Statistical analysis
Analyses of continuous (and binary transformed) data were performed on the intention-to-treat (ITT) group. For safety data, the all-subjects-treated (AST) group was used. Continuous outcomes were modelled using a linear mixed-effect model for repeated measures (MMRM) including post-baseline and baseline measurements in the response vector, intervention, time and study site as fixed factors, intervention by time as interaction term and subject as a random effect. An unstructured covariance structure was used to model the correlation among repeated measurements. Supplemental Table S1 shows LS (Least Squares) estimates of differences in change from baseline between groups, Standard Error Estimates, 95% CI, and P-values for the linear mixed model key parameters measured at week 6 (Bifidobacterium, Eubacterium, pH, L-lactate, acetate, propionate, butyrate). Covariate assessment was performed for the analysis of Bifidobacterium in order to identify environmental factors (e.g. stool frequency, use of antibiotics and mode of delivery) that could potentially influence the estimate of treatment effect. The assessment was carried out by adding a single covariate into the linear mixed-effect model and evaluating the change in treatment effect estimate (10% or more change was considered relevant). In case the total number of non-detected measurements (or measurements below the limit of detection) for a specific parameter exceeded 30% of the data in at least one of the groups (for each comparison), the data were transformed into binary presence/absence (detected/non-detected) type of data. Prevalence of detected measurements was modelled instead, using a generalized linear mixed model (GLMM) with binomial distribution and a logit link function with study site as a fixed factor, intervention by time as interaction term, and subject as a random effect. Treatment comparisons were evaluated against control using a two-sided 95% confidence interval with corresponding p-value.
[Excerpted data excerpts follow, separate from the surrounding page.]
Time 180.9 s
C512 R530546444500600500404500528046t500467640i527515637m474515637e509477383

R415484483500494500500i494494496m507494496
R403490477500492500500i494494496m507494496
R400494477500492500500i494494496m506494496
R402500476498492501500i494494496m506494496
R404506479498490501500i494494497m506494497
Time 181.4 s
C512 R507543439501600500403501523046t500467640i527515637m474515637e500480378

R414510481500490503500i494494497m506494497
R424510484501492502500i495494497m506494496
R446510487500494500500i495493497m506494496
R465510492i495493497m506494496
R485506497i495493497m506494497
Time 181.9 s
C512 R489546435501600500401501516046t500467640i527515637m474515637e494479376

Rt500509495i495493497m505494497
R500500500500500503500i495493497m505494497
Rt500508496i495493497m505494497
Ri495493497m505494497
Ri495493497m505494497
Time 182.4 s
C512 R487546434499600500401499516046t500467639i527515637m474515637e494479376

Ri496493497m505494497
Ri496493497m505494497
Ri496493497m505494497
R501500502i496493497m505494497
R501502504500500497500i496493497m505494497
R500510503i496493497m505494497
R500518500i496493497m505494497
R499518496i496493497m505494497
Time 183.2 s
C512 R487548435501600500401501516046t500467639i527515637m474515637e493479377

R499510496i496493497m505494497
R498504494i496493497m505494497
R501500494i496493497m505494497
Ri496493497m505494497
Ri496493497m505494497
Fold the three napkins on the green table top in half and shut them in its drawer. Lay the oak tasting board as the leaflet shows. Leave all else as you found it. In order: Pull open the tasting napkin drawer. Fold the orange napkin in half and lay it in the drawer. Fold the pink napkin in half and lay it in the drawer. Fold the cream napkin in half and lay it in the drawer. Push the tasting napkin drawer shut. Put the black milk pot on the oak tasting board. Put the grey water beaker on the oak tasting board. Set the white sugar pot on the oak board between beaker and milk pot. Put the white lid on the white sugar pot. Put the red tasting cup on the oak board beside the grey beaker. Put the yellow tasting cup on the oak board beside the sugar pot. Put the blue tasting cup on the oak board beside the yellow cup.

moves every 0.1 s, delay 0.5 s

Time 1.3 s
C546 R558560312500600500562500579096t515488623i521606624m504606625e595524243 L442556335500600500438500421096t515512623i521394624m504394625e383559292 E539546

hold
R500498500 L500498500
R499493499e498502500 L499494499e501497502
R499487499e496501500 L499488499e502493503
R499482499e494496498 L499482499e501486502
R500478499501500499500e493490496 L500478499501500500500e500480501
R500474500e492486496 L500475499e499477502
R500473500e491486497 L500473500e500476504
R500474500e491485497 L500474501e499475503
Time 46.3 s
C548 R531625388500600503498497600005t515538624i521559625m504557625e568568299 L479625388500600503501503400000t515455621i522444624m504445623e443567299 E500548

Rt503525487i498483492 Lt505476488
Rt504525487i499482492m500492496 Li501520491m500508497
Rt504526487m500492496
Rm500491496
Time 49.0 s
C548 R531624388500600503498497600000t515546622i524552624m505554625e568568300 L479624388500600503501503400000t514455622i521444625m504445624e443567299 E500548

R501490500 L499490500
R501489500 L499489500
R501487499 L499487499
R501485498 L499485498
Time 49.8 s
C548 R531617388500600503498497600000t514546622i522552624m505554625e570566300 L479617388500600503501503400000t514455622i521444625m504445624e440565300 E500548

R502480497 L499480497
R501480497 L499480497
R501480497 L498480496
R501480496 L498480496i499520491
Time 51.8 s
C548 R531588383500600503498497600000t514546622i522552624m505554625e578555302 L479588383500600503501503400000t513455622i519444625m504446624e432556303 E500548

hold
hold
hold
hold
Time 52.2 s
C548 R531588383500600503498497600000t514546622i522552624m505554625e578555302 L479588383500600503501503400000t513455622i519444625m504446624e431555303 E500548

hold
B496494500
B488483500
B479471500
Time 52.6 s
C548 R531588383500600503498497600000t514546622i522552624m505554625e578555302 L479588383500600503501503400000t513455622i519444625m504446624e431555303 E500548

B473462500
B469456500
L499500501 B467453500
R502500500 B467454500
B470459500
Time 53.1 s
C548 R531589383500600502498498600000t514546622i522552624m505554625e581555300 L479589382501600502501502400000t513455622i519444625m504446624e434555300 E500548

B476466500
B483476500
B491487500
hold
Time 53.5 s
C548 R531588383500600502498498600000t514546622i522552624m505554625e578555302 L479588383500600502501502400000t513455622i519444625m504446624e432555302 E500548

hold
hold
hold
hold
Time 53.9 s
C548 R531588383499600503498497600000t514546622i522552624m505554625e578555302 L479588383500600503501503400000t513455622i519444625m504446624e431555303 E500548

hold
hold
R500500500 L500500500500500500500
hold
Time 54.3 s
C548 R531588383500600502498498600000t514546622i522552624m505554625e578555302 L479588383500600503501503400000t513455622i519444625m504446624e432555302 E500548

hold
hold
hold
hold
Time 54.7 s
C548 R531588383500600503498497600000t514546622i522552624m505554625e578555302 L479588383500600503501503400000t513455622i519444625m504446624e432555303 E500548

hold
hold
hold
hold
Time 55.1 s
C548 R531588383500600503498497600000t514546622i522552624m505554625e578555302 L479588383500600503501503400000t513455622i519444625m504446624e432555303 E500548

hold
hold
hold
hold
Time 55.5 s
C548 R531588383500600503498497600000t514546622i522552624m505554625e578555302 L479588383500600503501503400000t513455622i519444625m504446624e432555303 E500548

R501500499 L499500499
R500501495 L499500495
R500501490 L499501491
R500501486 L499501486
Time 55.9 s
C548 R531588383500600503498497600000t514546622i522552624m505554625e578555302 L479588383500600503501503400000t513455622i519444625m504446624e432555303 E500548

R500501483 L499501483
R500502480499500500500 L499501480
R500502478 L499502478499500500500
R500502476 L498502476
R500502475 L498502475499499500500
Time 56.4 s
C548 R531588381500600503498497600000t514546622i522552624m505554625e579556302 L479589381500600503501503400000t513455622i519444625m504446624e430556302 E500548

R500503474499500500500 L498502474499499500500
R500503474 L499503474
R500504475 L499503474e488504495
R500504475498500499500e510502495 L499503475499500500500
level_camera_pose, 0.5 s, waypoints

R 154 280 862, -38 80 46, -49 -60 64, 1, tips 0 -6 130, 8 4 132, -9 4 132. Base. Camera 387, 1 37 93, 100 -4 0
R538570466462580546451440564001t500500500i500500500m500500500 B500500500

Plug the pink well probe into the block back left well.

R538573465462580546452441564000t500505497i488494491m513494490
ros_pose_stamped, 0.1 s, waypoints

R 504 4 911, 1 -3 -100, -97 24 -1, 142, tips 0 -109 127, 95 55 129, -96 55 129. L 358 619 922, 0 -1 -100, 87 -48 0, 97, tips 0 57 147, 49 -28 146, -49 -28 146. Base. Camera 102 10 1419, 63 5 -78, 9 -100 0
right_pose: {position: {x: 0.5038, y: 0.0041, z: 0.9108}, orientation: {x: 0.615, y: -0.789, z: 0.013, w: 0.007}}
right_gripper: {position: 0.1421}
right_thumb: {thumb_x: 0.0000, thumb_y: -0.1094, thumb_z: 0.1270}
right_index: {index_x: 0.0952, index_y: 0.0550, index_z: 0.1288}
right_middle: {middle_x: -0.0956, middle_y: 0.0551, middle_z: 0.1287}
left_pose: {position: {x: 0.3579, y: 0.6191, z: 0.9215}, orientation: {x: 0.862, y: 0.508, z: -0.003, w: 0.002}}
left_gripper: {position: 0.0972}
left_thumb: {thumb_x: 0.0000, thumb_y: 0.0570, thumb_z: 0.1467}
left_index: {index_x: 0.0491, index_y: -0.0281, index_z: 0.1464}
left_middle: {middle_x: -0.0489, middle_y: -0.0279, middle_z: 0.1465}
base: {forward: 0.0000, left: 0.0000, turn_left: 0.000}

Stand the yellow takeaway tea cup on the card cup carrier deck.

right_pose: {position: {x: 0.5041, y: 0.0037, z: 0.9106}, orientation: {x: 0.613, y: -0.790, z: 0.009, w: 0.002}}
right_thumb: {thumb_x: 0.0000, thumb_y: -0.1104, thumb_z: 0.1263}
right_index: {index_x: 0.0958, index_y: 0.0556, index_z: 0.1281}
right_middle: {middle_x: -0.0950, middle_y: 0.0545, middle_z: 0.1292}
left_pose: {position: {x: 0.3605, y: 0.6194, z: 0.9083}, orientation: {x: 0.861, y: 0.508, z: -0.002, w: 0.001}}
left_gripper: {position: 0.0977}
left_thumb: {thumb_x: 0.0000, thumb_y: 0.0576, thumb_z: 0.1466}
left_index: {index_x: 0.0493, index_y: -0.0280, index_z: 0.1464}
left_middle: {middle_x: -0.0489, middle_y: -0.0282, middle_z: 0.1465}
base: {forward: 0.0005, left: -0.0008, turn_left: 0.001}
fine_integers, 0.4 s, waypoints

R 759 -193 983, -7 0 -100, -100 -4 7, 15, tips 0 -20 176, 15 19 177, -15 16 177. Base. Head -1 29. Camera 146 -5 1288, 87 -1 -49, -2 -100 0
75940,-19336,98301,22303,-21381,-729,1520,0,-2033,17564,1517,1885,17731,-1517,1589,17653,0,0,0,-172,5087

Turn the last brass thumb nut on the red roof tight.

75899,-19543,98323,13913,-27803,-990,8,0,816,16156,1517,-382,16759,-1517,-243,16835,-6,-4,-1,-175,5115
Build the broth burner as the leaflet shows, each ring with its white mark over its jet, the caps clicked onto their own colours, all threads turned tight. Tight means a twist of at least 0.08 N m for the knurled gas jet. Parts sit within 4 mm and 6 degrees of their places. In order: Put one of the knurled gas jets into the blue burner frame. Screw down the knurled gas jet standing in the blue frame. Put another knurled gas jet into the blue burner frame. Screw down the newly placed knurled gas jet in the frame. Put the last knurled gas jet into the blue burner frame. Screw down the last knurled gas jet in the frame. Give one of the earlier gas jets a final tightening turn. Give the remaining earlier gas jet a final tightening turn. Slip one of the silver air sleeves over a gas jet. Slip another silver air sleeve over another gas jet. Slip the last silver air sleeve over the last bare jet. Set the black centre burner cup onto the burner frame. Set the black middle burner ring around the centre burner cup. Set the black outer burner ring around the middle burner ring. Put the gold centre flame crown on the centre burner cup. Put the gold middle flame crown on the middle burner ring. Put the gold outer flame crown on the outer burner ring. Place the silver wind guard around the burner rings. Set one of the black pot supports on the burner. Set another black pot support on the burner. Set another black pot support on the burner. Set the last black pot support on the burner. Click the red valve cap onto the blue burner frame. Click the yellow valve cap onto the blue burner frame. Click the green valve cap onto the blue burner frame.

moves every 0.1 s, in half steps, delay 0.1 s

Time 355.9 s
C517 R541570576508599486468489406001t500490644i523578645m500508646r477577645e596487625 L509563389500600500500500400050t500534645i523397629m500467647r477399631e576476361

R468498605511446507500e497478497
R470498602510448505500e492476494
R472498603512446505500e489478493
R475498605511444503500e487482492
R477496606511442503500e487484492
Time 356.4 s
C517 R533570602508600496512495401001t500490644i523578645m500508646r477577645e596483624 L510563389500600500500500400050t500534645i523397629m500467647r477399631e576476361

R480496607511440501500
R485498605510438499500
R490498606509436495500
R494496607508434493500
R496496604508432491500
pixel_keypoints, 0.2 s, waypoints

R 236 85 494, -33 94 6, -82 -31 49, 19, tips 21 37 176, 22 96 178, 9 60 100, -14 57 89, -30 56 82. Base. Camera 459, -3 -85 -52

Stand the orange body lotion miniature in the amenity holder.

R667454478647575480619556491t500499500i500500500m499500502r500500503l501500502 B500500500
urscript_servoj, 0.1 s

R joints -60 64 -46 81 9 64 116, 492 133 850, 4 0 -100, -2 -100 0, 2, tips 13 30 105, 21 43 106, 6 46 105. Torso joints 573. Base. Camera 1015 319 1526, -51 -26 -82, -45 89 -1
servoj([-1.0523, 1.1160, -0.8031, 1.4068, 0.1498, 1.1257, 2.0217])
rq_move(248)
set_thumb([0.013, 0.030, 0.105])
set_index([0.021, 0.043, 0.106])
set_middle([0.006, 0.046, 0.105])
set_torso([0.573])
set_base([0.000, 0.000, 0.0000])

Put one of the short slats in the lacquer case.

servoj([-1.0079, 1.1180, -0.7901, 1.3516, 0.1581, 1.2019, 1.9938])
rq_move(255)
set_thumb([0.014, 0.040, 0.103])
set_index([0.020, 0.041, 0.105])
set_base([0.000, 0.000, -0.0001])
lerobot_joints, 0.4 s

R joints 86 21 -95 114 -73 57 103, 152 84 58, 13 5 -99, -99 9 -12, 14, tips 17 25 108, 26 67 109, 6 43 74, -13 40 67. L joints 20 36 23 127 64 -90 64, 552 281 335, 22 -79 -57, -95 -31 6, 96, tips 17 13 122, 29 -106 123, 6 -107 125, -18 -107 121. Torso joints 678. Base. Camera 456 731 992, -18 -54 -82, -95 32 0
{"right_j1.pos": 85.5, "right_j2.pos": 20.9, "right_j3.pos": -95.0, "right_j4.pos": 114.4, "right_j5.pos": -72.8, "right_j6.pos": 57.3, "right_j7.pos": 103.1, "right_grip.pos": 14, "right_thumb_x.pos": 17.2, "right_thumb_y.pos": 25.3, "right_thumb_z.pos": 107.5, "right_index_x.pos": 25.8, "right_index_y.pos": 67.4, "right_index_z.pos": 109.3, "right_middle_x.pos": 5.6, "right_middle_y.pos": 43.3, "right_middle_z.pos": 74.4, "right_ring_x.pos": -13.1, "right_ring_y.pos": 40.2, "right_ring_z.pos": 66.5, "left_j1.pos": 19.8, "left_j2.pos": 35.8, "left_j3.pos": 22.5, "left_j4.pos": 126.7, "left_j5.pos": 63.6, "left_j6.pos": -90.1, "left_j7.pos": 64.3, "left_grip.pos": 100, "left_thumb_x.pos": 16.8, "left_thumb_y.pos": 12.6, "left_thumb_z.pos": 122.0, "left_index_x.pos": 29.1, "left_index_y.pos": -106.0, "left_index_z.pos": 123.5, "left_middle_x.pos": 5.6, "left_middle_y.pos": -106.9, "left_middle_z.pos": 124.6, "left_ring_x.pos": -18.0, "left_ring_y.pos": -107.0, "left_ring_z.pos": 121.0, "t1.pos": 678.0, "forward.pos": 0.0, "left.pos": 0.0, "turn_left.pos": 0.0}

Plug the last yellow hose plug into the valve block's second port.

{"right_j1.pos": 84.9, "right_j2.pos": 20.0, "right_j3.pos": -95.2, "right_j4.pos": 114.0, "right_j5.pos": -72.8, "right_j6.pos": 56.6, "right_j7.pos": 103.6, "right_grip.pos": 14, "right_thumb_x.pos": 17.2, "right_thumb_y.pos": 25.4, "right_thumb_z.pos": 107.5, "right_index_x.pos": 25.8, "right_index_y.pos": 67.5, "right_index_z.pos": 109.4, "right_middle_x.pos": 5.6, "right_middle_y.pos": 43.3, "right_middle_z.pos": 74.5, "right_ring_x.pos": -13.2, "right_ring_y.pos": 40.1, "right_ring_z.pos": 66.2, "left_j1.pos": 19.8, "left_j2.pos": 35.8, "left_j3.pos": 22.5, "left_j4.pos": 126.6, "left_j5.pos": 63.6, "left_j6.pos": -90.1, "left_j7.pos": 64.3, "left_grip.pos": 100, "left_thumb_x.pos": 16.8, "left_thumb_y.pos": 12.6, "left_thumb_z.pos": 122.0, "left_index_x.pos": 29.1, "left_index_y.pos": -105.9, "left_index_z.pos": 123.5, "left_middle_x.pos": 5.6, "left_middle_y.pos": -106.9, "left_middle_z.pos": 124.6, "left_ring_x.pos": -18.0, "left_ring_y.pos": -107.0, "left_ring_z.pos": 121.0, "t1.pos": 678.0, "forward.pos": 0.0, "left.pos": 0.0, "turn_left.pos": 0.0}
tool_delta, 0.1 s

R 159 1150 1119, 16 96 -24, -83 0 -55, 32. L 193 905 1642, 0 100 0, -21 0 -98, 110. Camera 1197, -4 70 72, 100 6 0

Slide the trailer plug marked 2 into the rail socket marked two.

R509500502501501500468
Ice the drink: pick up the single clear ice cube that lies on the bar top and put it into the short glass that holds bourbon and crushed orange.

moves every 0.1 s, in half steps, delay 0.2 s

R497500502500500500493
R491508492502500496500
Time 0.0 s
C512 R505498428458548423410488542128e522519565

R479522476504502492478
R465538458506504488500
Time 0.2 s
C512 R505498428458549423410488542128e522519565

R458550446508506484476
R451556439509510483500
In addition to the univariate analyses performed for each (continuous or binary) parameter, Redundancy Analysis (RDA) constrained ordination was applied on the set of Hellinger-transformed fish data with the fish parameters as response variables and treatment as explanatory variable in order to assess the effect of treatment on the microbial assemblage composition. An ANOVA like permutation test30 was used to evaluate statistical significance of the treatment differences based on the resulting model. All analyses were performed using SAS (Enterprise Guide Version 4.3, SAS Institute, NC) except for RDA, which was performed using the ‘Vegan’ package in R (R software version 3.4.1, R Foundation for Statistical Computing, Vienna, Austria).